Is there a more elementary proof of this special case of Riemann-Roch?
I'm looking for an elementary proof of the fact that $\ell(nP) = \dim L(nP) = n$, where $L(nP)$ is the linear (Riemann-Roch) space of certain rational functions associated to the divisor $nP$, where $n > 0$ is an integer and $P$ is a point on a curve of genus 1.
This fact is used to prove that every elliptic curve is isomorphic to a curve given by a Weierstrass equation. See for instance Silverman, The Arithmetic of Elliptic Curves, p. 59, Proposition 3.1.(a).
I know that it's a corollary to the Riemann-Roch theorem (it follows from the corollary that says if $\deg D > 2g - 2$ then $\ell(D) = \deg D + 1 - g$). The proof of the full Riemann-Roch theorem still looks a little intimidating to me, so I'm hoping someone can provide a more elementary proof of this special case, perhaps by making the relevant simplifications in the proof of the Riemann-Roch theorem.
Thanks in advance.
Let $X$ be an elliptic curve over $k$, and $P \in X$. We have to prove that for $D=nP$ we have $$ l(D)=\deg(D)=n $$ If $D$ satisfies the above equation, and $E$ is a divisor such that $E \geq D$, then we have $l(E)=\deg(E)$ (cf. Fulton, Corollary 8.3.1). Hence it is enough to show that $l(P)=1$.
Clearly $l(P) > 0$, since $k \subset L(P)$. On the other hand, $l(P) > 1$ would imply that there exists $x \in k(X)$ such that $x$ has a simple pole at $P$, and no other poles. But this would imply that the map $$ x: X \rightarrow \Bbb{P}^1 $$ is an isomorphism, which is a contradiction. Thus $l(P)=1$.
Here is an elementary solution in a very special case. It assumes that the curve is already embedded in the plane using a Weierstrass-like equation, so you can't use it to later prove that every elliptic curve can be given by a Weierstrass equation, but perhaps it will still be instructive.
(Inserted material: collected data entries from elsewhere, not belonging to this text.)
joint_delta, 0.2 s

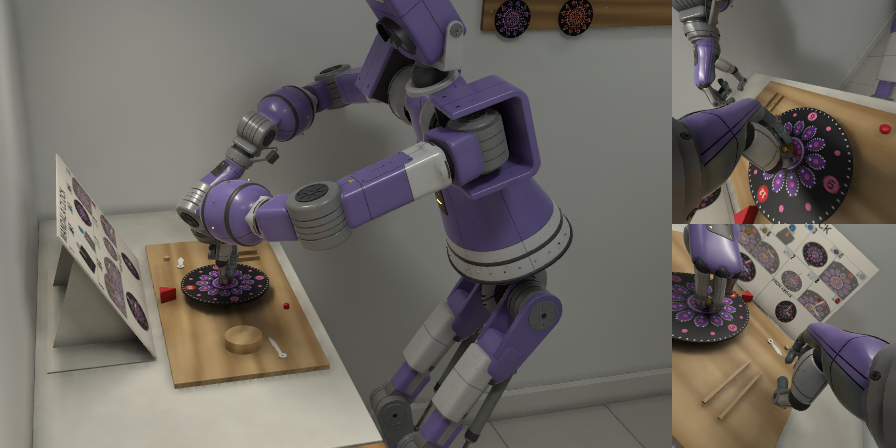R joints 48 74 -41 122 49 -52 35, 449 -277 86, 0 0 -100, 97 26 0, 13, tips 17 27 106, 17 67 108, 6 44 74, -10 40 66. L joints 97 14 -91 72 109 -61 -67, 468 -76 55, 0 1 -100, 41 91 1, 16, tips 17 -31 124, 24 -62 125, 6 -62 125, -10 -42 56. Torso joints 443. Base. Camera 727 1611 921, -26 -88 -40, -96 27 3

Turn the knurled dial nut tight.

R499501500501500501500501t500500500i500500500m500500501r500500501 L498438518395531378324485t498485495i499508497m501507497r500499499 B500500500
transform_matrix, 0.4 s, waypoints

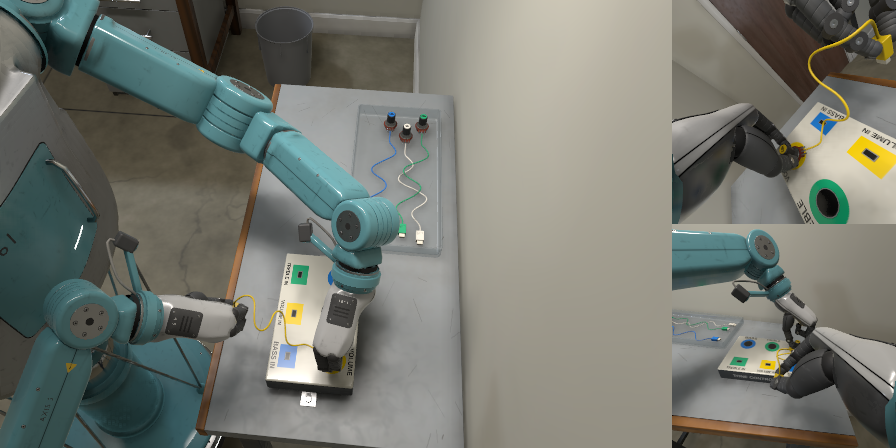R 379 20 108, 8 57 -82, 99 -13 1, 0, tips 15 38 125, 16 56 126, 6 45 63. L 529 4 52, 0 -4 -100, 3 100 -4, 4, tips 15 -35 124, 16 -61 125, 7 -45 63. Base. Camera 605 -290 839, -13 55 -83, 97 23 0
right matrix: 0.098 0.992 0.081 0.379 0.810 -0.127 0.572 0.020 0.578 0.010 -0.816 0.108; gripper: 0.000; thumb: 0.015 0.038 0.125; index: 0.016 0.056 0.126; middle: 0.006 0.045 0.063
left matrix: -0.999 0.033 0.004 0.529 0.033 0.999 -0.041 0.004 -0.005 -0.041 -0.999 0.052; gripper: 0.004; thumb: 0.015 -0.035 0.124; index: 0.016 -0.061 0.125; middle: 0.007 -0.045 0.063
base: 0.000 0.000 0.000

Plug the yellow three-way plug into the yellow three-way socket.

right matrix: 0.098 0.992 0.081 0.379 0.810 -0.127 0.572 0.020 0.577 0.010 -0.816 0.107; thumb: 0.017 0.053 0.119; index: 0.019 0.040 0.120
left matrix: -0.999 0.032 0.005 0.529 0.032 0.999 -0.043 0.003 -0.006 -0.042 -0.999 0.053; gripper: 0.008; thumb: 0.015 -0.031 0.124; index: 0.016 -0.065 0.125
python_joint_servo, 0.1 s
We assume the base field is of characteristic $0$ and algebraically closed. Suppose $E$ is the projective curve in $\mathbb{P}^2$ defined by the following equation in $\mathbb{A}^2$, $$y^2 = (x - \lambda_1)(x - \lambda_2)(x - \lambda_3)$$ where $\lambda_1, \lambda_2, \lambda_3$ are non-zero and distinct. It can be shown that $E$ is a smooth curve with a unique point at infinity, namely $P = (0 : 0 : 1)$. As Nils Matthes has indicated, to show that $\ell (n P) = n$ for all $n \ge 1$, it suffices to prove the case $n = 1$.
Suppose, for a contradiction, that $\ell (P) > 1$. We know that for all divisors $D$, $\ell (D) \le \deg D + 1$, so that means $\ell (P) = 2$, and so there is some non-constant rational function $t$ such that $L (P)$ is spanned by $1$ and $t$. Moreover, $t$ has a simple pole at $P$ (and nowhere else), so $t^n$ has a pole of order $n$ at $P$ (and nowhere else). As such, $L (n P)$ is spanned by $1, t, \ldots, t^n$. However, we know that $y$ is in $L (2 P)$ and $x$ is in $L (3 P)$, so that means, for some constants, \begin{align} x & = a_0 + a_1 t + a_2 t^2 \\ y & = b_0 + b_1 t + b_2 t^2 + b_3 t^3 \end{align} and by rescaling $t$ if necessary, we may assume that $a_2 = b_3 = 1$. (Note that $a_2^3 = b_3^2$.) We may also complete the square to assume that $a_1 = 0$. But then substituting into the original equation, we get $$(b_0 + b_1 t + b_2 t^2 + t^3)^2 = (t^2 + a_0 - \lambda_1) (t^2 + a_0 - \lambda_2) (t^2 + a_0 - \lambda_3)$$ which is impossible, since the RHS has six distinct zeros.